As I said earlier, the whole thing was actually over very quickly, in 10 minutes and we paid £6 for it. It wasn’t till we left the salon and sat down I realised I was shaking and close to tears. The whole experience was so rushed and H was unhappy throughout and so were we – it wasn’t until afterwards we got to digest what happened. I am sure that cutting a child’s hair is no easy task at all, but why call yourself a kid’s hairdresser if you can’t handle it?
I inspected him afterwards and I am not happy about his cut ear and the back of his neck also has marks – another scab and some lines which look like light grazes. This is what happens when you cut a child hair that is clearly wiggling too much to have his hair cut. If it were me, I’d try and calm them the child down. If they wouldn’t calm down I would stop and ask the parents to bring them back another day because it’s just not worth causing injury, not keep chopping as fast as possible. Right???!

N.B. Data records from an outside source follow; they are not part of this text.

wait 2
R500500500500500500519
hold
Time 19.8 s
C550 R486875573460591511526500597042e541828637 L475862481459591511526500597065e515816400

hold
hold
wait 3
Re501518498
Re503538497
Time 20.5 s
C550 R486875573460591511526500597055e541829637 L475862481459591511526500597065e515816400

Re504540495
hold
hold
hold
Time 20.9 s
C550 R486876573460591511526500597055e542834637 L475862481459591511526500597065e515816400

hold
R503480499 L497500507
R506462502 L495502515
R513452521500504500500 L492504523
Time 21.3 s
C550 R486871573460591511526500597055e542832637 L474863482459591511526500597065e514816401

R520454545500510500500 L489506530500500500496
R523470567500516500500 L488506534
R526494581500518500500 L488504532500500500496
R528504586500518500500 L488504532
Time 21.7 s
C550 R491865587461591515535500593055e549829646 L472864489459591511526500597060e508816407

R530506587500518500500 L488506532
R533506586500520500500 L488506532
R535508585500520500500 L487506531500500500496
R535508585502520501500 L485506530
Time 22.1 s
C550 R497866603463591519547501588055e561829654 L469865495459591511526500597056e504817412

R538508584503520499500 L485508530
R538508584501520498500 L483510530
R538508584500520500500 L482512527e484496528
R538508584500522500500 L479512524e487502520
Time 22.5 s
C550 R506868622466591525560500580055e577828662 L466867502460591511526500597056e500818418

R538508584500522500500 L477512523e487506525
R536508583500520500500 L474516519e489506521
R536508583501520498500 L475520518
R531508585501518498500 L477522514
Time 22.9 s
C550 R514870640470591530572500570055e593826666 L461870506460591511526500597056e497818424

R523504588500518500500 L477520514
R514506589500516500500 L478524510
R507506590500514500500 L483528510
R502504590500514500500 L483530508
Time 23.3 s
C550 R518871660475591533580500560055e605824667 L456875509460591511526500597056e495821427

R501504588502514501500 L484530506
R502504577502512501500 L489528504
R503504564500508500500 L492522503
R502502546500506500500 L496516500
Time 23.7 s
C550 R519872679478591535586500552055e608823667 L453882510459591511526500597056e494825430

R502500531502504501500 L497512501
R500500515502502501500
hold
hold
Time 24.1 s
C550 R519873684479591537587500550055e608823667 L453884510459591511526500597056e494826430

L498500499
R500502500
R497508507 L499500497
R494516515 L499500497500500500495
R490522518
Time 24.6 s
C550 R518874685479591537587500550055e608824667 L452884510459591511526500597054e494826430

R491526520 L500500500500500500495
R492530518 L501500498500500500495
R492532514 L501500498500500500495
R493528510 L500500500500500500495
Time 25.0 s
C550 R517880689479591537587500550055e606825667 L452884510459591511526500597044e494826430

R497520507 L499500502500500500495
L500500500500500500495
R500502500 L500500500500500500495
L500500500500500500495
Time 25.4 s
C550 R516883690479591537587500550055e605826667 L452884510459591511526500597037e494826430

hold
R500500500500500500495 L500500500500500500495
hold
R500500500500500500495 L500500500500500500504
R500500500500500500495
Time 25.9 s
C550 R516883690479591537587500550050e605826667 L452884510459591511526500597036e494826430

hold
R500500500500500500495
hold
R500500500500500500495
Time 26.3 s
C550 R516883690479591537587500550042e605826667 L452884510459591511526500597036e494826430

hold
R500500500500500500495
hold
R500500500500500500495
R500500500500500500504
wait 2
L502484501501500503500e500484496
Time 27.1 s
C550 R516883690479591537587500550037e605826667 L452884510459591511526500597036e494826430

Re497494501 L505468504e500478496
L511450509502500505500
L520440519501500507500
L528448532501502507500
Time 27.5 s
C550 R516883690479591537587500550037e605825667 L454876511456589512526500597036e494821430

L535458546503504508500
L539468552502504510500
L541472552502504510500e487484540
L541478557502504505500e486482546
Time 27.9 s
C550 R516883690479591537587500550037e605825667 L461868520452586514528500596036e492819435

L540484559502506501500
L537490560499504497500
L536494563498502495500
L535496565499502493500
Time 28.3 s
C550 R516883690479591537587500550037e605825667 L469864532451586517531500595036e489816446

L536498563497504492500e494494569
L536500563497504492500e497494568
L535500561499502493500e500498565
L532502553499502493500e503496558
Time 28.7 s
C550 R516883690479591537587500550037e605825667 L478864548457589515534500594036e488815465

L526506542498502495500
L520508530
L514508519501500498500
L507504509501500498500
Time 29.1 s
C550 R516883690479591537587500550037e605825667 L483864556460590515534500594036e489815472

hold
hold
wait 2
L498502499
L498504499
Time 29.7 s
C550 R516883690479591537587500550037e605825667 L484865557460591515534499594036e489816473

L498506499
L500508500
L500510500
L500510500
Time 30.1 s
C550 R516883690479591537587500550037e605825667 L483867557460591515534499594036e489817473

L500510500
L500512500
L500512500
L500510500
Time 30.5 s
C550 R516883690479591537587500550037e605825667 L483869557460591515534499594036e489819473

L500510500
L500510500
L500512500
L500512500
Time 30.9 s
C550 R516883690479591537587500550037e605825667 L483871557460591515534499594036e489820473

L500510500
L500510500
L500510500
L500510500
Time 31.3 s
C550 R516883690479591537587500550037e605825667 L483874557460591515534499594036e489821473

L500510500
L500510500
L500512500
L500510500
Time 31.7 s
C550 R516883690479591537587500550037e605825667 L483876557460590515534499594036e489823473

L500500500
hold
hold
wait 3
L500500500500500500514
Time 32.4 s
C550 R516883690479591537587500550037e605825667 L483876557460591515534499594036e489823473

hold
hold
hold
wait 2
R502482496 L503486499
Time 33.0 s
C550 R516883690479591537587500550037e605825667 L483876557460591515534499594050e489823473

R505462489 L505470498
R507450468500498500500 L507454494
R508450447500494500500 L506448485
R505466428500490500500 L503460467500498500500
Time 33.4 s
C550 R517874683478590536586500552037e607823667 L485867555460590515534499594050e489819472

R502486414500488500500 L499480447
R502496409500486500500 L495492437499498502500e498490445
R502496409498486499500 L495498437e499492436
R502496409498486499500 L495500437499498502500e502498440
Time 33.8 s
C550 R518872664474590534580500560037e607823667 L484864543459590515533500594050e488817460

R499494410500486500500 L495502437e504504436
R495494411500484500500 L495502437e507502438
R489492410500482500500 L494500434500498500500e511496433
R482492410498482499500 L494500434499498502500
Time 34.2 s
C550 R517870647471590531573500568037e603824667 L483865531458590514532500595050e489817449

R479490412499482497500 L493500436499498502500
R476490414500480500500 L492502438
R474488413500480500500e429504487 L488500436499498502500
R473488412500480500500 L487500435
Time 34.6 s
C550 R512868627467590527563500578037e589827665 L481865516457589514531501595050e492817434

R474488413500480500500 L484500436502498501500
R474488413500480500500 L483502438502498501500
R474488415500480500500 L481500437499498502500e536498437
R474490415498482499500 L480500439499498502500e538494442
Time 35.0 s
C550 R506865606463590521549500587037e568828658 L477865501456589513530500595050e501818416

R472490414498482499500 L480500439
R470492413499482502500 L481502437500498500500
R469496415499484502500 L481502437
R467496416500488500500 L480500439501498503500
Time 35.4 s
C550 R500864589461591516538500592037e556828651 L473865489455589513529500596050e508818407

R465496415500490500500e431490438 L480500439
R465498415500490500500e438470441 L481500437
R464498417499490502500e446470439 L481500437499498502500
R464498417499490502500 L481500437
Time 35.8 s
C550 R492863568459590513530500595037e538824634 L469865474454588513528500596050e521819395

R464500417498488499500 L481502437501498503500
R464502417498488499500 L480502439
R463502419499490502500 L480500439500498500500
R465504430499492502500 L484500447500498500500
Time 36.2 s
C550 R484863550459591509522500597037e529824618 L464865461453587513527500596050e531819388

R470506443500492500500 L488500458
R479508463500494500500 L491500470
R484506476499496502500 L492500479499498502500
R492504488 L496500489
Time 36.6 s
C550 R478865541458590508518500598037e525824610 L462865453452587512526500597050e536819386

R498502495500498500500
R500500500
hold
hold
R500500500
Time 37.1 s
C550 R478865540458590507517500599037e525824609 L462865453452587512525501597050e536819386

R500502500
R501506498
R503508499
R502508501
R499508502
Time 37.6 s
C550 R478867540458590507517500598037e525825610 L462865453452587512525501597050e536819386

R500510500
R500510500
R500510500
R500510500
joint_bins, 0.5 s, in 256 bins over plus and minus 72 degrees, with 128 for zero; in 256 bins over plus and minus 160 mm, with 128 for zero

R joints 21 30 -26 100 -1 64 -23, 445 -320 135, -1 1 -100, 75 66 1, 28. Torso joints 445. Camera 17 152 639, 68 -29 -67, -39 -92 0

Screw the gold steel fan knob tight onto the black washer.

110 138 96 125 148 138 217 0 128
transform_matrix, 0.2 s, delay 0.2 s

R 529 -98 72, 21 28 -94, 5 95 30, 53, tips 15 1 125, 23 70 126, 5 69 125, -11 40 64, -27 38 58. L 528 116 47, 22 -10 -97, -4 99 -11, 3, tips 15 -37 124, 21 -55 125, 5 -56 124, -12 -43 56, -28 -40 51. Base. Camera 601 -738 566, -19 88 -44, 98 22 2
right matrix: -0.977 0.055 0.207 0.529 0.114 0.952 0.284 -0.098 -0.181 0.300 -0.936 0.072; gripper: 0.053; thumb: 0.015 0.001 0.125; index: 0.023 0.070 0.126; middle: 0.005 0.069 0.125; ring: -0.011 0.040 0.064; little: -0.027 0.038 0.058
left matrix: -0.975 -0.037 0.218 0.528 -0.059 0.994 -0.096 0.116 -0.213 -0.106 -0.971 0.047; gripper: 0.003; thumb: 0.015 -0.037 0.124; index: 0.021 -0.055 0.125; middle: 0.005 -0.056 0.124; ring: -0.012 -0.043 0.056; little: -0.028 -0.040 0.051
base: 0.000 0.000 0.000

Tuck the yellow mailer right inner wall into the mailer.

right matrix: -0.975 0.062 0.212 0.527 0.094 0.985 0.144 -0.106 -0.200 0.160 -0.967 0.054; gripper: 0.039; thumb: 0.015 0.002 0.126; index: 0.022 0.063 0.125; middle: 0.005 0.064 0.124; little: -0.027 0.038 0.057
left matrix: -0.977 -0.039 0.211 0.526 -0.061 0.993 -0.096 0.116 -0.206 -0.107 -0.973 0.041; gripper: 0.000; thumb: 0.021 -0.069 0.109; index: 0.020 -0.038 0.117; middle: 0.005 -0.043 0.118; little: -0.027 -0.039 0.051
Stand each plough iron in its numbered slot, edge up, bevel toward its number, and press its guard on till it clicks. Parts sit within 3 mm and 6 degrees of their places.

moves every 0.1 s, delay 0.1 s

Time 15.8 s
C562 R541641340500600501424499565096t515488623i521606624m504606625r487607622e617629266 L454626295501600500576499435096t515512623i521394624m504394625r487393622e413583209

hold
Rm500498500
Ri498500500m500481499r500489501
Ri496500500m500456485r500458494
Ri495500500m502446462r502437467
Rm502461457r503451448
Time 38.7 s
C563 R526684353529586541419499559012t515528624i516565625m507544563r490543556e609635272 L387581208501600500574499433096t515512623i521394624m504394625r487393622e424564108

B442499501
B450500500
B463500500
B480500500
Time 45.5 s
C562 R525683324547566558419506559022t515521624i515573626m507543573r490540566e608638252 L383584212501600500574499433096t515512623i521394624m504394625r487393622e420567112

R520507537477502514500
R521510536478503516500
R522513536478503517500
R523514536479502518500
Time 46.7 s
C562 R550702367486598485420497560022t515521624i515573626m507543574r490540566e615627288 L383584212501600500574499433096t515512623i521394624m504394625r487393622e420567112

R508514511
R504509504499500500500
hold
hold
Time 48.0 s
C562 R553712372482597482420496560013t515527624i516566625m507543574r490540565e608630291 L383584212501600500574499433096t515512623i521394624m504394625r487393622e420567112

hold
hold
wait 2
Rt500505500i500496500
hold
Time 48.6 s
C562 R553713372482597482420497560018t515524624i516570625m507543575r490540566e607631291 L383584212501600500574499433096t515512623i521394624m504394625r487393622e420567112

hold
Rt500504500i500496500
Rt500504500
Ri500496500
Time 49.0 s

To make things worse, Mother Candy (my mum) and Auntie saw baby H later and said that his hair was uneven (to be expected) and looked too ‘straight’ around the ears! Can’t win!
Anyway here is my beautiful boy with a bit of baby Wax (Original Sprout) in his new hair:
Will I go back to Antz in Your Pantz for a hair cut: NO. Would I recommend them? Sorry, NO. Maybe older kids will fare better.
So that was our very unexpected and traumatic first hair cut experience for Baby H. From now on I will trim his hair at home even if it takes hours!
I would really recommend home cutting for any parent of a little one, unless they’re going to a hairdresser which has come recommended by a friend or is absolutely used to dealing with kids and is aware it may take some time just to cut a few wisps of hair.
What was your child’s first hair cut experience like? Did your child get injured in the process?